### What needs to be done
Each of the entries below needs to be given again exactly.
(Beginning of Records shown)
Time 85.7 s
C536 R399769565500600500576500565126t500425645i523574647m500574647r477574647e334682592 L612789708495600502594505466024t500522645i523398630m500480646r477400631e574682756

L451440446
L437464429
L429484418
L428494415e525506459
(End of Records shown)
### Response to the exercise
Time 85.7 s
C536 R399769565500600500576500565126t500425645i523574647m500574647r477574647e334682592 L612789708495600502594505466024t500522645i523398630m500480646r477400631e574682756

L451440446
L437464429
L429484418
L428494415e525506459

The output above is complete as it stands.